Thursday, May 21, 2009

A New Look at The World.



I bought a new pair of shades. Nothing elaborate. Not a fancy brand. Not too much money. But they are something else! The minute you put them on, you feel like you are a part of one of those, romantic movies, from the 60s. You know the one's that have this melancholy emotion going on. Where the actress walks on alone on this lonely street, wondering whether she should marry the guy she has known for years or the guy she met on a holiday somewhere. I hope you guys get the point.

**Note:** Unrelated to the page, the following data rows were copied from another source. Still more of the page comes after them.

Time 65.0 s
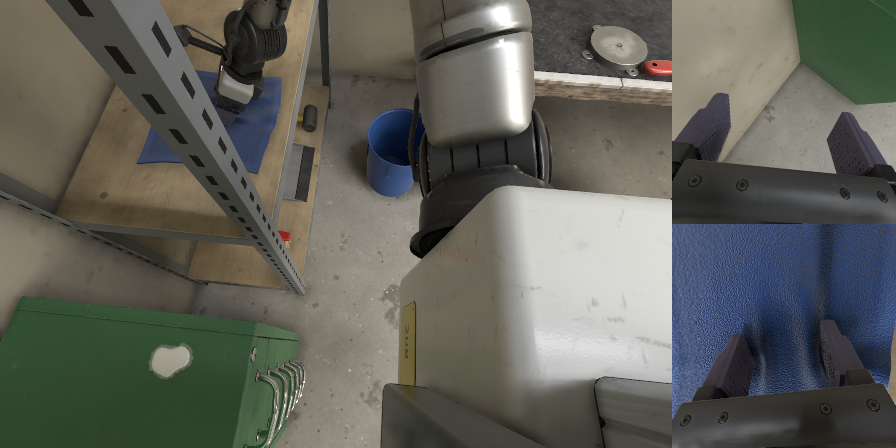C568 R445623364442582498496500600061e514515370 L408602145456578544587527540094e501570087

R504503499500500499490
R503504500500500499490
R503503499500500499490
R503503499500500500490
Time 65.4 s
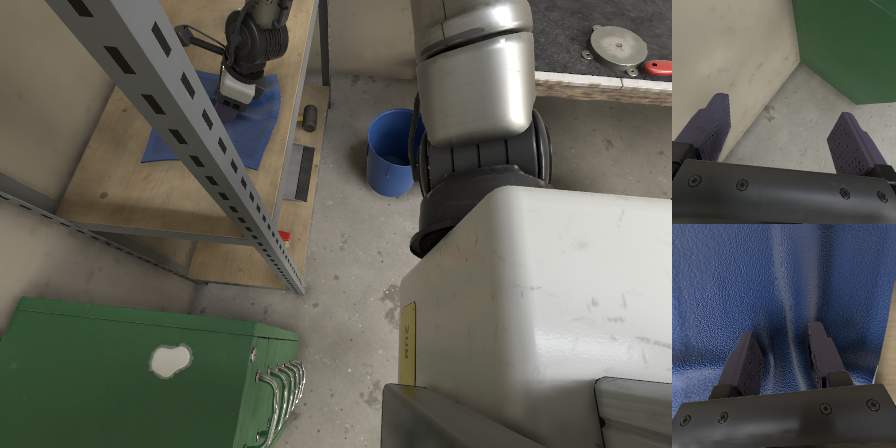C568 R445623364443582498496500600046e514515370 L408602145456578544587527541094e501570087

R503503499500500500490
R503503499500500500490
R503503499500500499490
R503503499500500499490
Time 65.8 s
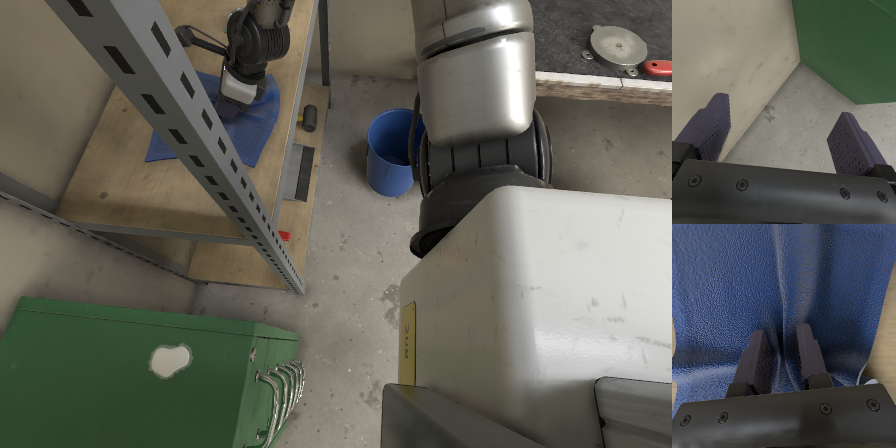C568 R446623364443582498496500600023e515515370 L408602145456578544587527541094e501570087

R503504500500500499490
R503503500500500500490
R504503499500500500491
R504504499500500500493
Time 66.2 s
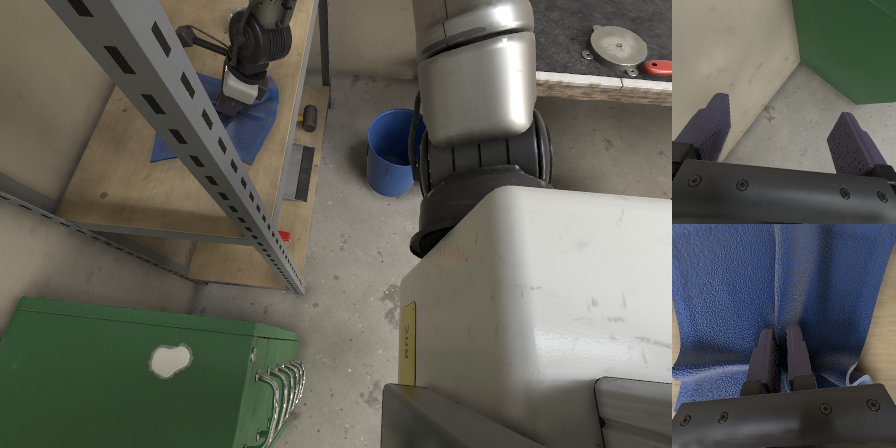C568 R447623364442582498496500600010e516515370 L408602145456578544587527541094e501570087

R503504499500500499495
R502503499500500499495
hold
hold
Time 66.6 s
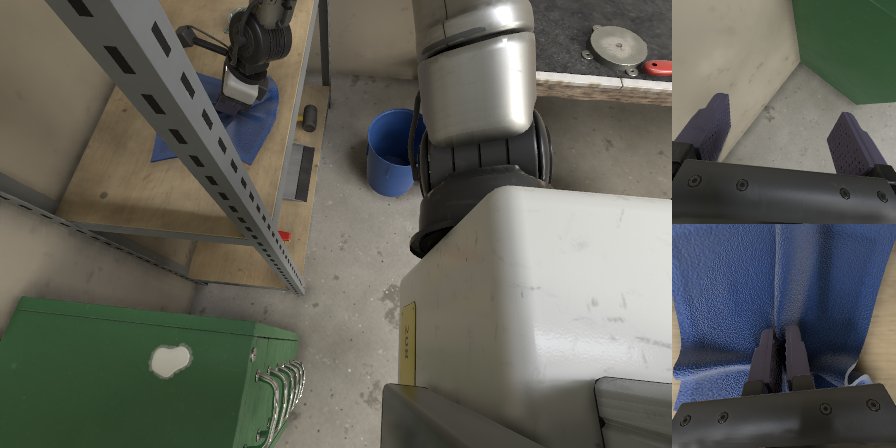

The first time I tried them on, I felt like it was going to rain. I love that feeling. You know just before it's going to start raining, the sky turns into this dusty shade of orange, and the wind is so strong that you can't keep your eyes open. And all the people that are outside, all the children that are playing on those large grounds, run back home. Everything clears up. Like an empty battlefield. It's the most beautiful feeling. And the best part about it, is that it is so predictable. Everyone knows this feeling. Everyone relates to it. Everyone knows it is going to rain. So, I had to buy them. I have to say, it is the first time I have bought a feeling.

Monday, May 18, 2009

I Feel like Switzerland

I haven't felt like this in very long. Too long actually. So long that I have forgotten what it feels like to feel like Switzerland. People I call friends are useless. Solely ornamental. People who are friends but the ones I hardly ever call are the ones I miss the most when I feel like this. They know exactly how to make me feel like Germany, and that is only because they know the Adolf in me. I hate it when people give you reasons, and explanations. I don't want to hear them anymore. I would like to believe that at age 21...and rapidly reaching 22, we are beyond these reasons that really mean nothing. You know when you are pissed off at someone and you ask them why they did something, you don't really want to hear WHY!? You just want them to open their mouths so you can sock them in the face. Who here honestly wants to hear, " Actually I tried calling you but my battery died off!" or, " I felt like you would want some time off so I just kept away from you for weeks after I made that horrible mistake!" ? I have made up my mind about kick boxing. I am not taking it up to lose the extra kilos, or for self defense. I just want to kick some 'friendly' butt. Kick it all the way to Mars. Friends don't really have a purpose in life. They are there because, well some of them you decided to be friends with over a piece of candy they shared with you a million years ago, and some because you have a common enemy, or because you both got too drunk to actually remember the reason for this unbreakable bond! Pllllllllllleeeeeeeeeaaaaaaaaaaaaseeeeee!!!! I say commitments of any kind just tie you down. Like someone pointed out, ' All relationships are man made. There is absolutely nothing natural about it!' So, I don't think people should raise their eyebrows when I say, I am not OBLIGED, or for that matter no one is to take the responsibility to make and keep someone ELSE happy!
I mean, the world is cruel. It's hard to keep yourself happy, then why should one be asked to do the same for someone else too? Doesn't it seem unfair? I am battling every single day with thoughts that keep me awake like an Owl, and so do a lot of other people. Some people are disturbed by religion, others by recession, and maybe some by health. That's a lot of shit in itself. And in all this when people tell you, 'you are the only one who understands me, I don't know what I would do without you!' I can't help but feel like Switzerland on Coke.